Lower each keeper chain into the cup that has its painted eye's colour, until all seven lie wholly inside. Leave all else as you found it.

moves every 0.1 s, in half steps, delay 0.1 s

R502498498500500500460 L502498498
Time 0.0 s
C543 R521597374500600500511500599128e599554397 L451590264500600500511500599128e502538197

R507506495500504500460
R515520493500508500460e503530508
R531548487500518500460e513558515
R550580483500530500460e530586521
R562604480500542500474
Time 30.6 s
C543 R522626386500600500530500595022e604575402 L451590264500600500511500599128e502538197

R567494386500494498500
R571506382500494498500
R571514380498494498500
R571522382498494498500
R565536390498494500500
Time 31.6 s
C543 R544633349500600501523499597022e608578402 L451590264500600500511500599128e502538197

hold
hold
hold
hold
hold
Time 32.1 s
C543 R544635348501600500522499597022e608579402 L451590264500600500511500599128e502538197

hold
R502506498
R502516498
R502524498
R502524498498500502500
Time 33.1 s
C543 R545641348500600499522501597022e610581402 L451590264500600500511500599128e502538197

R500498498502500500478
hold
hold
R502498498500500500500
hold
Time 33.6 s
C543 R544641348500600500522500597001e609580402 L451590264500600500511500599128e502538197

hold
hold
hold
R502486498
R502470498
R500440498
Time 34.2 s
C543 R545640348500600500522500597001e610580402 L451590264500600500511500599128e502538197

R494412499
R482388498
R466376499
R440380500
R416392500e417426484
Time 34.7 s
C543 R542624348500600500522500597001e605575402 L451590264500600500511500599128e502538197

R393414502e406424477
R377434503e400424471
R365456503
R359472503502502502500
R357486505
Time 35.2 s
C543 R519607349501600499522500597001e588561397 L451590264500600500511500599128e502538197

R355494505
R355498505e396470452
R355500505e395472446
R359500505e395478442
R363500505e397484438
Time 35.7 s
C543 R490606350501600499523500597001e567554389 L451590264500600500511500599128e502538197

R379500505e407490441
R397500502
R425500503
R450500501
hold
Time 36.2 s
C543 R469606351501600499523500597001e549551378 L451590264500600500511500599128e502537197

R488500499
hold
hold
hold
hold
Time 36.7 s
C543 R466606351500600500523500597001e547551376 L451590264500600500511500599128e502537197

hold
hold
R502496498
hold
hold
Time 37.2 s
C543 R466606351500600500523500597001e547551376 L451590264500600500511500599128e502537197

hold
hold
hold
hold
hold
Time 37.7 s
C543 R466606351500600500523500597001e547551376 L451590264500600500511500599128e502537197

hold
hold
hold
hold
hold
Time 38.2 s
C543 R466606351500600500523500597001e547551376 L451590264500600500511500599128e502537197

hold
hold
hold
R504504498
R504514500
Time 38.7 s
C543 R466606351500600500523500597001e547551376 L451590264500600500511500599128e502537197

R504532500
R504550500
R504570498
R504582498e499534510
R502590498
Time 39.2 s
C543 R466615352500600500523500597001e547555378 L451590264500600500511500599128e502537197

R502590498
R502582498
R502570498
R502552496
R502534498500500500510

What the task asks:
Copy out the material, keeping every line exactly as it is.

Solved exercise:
Lower each keeper chain into the cup that has its painted eye's colour, until all seven lie wholly inside. Leave all else as you found it.

moves every 0.1 s, in half steps, delay 0.1 s

R502498498500500500460 L502498498
Time 0.0 s
C543 R521597374500600500511500599128e599554397 L451590264500600500511500599128e502538197

R507506495500504500460
R515520493500508500460e503530508
R531548487500518500460e513558515
R550580483500530500460e530586521
R562604480500542500474
Time 30.6 s
C543 R522626386500600500530500595022e604575402 L451590264500600500511500599128e502538197

R567494386500494498500
R571506382500494498500
R571514380498494498500
R571522382498494498500
R565536390498494500500
Time 31.6 s
C543 R544633349500600501523499597022e608578402 L451590264500600500511500599128e502538197

hold
hold
hold
hold
hold
Time 32.1 s
C543 R544635348501600500522499597022e608579402 L451590264500600500511500599128e502538197

hold
R502506498
R502516498
R502524498
R502524498498500502500
Time 33.1 s
C543 R545641348500600499522501597022e610581402 L451590264500600500511500599128e502538197

R500498498502500500478
hold
hold
R502498498500500500500
hold
Time 33.6 s
C543 R544641348500600500522500597001e609580402 L451590264500600500511500599128e502538197

hold
hold
hold
R502486498
R502470498
R500440498
Time 34.2 s
C543 R545640348500600500522500597001e610580402 L451590264500600500511500599128e502538197

R494412499
R482388498
R466376499
R440380500
R416392500e417426484
Time 34.7 s
C543 R542624348500600500522500597001e605575402 L451590264500600500511500599128e502538197

R393414502e406424477
R377434503e400424471
R365456503
R359472503502502502500
R357486505
Time 35.2 s
C543 R519607349501600499522500597001e588561397 L451590264500600500511500599128e502538197

R355494505
R355498505e396470452
R355500505e395472446
R359500505e395478442
R363500505e397484438
Time 35.7 s
C543 R490606350501600499523500597001e567554389 L451590264500600500511500599128e502538197

R379500505e407490441
R397500502
R425500503
R450500501
hold
Time 36.2 s
C543 R469606351501600499523500597001e549551378 L451590264500600500511500599128e502537197

R488500499
hold
hold
hold
hold
Time 36.7 s
C543 R466606351500600500523500597001e547551376 L451590264500600500511500599128e502537197

hold
hold
R502496498
hold
hold
Time 37.2 s
C543 R466606351500600500523500597001e547551376 L451590264500600500511500599128e502537197

hold
hold
hold
hold
hold
Time 37.7 s
C543 R466606351500600500523500597001e547551376 L451590264500600500511500599128e502537197

hold
hold
hold
hold
hold
Time 38.2 s
C543 R466606351500600500523500597001e547551376 L451590264500600500511500599128e502537197

hold
hold
hold
R504504498
R504514500
Time 38.7 s
C543 R466606351500600500523500597001e547551376 L451590264500600500511500599128e502537197

R504532500
R504550500
R504570498
R504582498e499534510
R502590498
Time 39.2 s
C543 R466615352500600500523500597001e547555378 L451590264500600500511500599128e502537197

R502590498
R502582498
R502570498
R502552496
R502534498500500500510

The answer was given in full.